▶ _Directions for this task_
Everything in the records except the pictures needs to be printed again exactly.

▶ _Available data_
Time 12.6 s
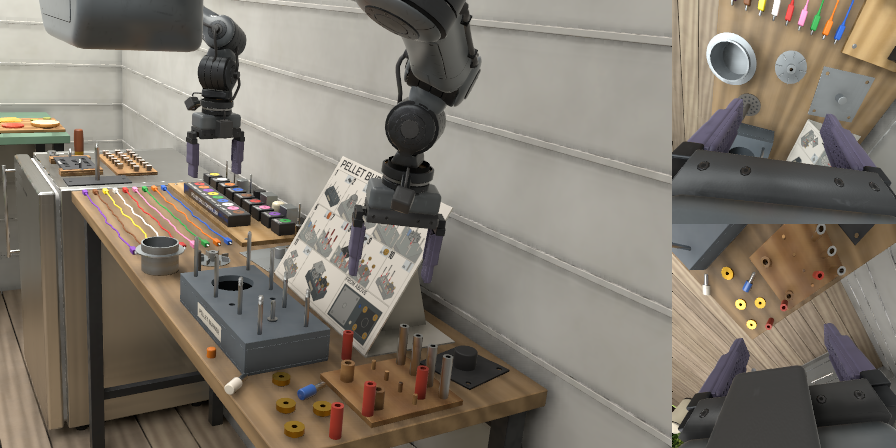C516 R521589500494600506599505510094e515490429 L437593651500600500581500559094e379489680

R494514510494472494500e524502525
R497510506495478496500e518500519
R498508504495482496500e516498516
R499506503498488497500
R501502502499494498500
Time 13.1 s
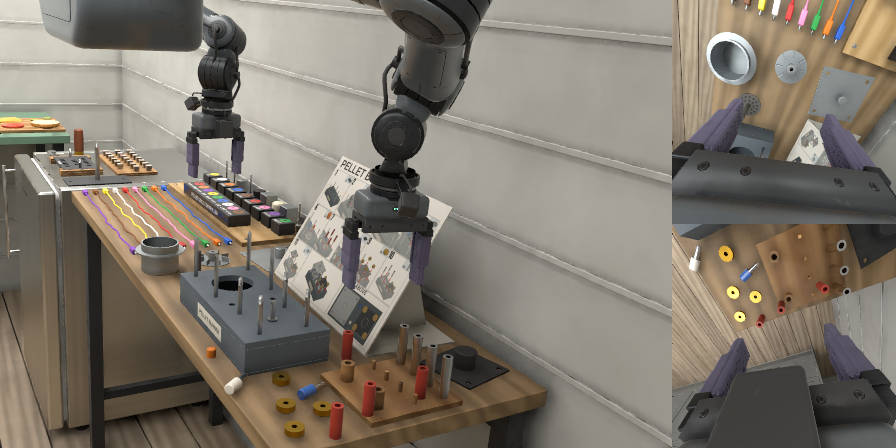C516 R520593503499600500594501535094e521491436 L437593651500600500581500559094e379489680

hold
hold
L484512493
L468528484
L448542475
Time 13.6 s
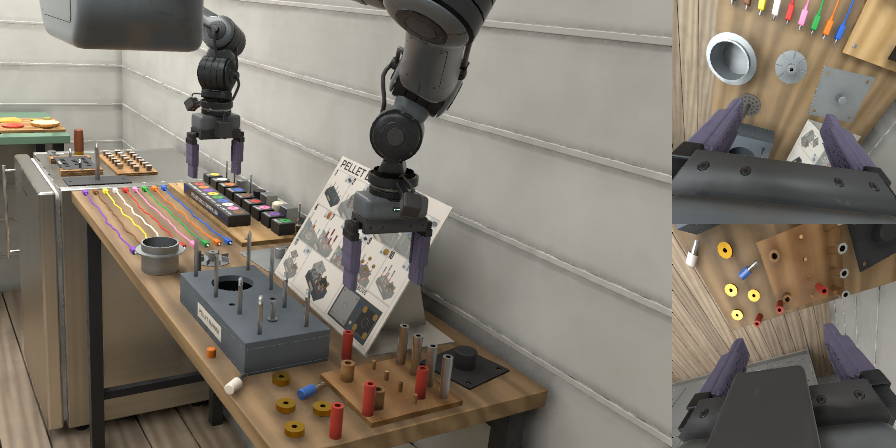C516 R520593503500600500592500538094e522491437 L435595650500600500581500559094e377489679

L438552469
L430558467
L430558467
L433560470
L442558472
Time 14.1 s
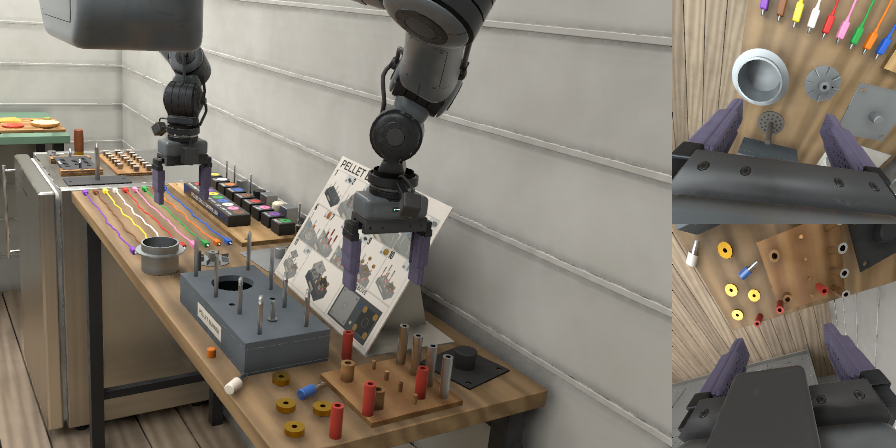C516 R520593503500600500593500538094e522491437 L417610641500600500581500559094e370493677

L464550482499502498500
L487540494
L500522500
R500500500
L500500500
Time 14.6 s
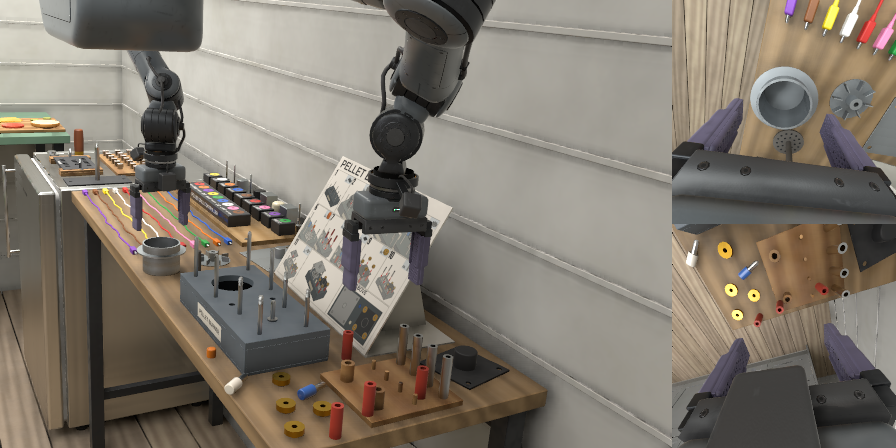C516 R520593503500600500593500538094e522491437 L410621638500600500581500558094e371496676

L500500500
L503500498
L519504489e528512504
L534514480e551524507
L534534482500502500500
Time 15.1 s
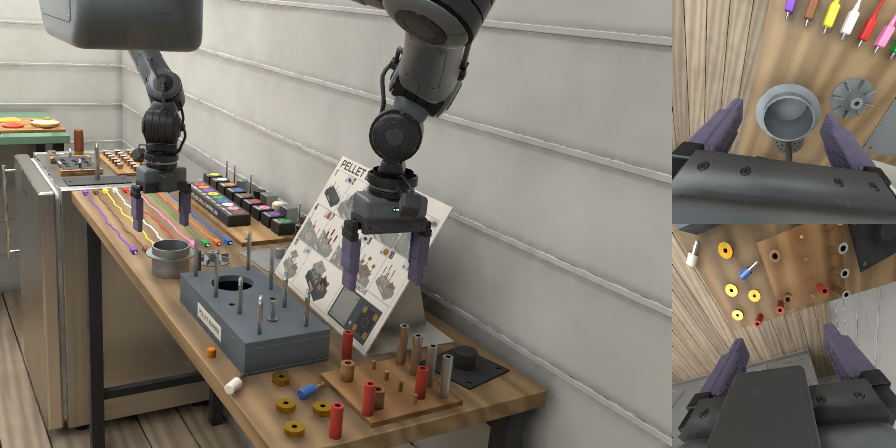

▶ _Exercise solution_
Time 12.6 s
C516 R521589500494600506599505510094e515490429 L437593651500600500581500559094e379489680

R494514510494472494500e524502525
R497510506495478496500e518500519
R498508504495482496500e516498516
R499506503498488497500
R501502502499494498500
Time 13.1 s
C516 R520593503499600500594501535094e521491436 L437593651500600500581500559094e379489680

hold
hold
L484512493
L468528484
L448542475
Time 13.6 s
C516 R520593503500600500592500538094e522491437 L435595650500600500581500559094e377489679

L438552469
L430558467
L430558467
L433560470
L442558472
Time 14.1 s
C516 R520593503500600500593500538094e522491437 L417610641500600500581500559094e370493677

L464550482499502498500
L487540494
L500522500
R500500500
L500500500
Time 14.6 s
C516 R520593503500600500593500538094e522491437 L410621638500600500581500558094e371496676

L500500500
L503500498
L519504489e528512504
L534514480e551524507
L534534482500502500500
Time 15.1 s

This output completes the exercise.